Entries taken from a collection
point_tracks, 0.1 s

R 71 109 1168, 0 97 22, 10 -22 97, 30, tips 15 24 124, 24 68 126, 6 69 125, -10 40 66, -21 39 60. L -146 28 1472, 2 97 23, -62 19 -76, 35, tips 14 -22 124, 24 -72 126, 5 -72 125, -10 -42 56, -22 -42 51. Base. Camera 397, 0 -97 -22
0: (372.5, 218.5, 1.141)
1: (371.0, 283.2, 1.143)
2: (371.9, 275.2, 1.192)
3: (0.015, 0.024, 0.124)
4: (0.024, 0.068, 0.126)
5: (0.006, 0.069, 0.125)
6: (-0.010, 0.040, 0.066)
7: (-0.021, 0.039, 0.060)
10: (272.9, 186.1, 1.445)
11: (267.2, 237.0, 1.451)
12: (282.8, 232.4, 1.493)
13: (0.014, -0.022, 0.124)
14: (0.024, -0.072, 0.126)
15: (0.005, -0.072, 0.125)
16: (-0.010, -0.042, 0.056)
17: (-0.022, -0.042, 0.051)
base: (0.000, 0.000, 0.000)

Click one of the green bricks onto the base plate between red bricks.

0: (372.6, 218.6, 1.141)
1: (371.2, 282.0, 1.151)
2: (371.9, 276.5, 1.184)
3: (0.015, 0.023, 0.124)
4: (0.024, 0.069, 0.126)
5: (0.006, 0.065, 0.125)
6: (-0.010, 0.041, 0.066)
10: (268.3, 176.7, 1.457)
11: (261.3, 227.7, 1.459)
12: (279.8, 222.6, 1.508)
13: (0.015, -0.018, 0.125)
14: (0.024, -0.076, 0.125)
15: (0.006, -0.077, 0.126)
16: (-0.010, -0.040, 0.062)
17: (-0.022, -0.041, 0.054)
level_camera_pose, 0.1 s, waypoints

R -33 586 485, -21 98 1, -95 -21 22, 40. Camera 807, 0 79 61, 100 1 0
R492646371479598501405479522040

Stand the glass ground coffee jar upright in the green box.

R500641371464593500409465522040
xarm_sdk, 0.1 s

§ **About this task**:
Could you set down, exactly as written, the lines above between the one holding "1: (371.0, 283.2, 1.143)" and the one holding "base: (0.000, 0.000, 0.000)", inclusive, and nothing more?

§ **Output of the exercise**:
1: (371.0, 283.2, 1.143)
2: (371.9, 275.2, 1.192)
3: (0.015, 0.024, 0.124)
4: (0.024, 0.068, 0.126)
5: (0.006, 0.069, 0.125)
6: (-0.010, 0.040, 0.066)
7: (-0.021, 0.039, 0.060)
10: (272.9, 186.1, 1.445)
11: (267.2, 237.0, 1.451)
12: (282.8, 232.4, 1.493)
13: (0.014, -0.022, 0.124)
14: (0.024, -0.072, 0.126)
15: (0.005, -0.072, 0.125)
16: (-0.010, -0.042, 0.056)
17: (-0.022, -0.042, 0.051)
base: (0.000, 0.000, 0.000)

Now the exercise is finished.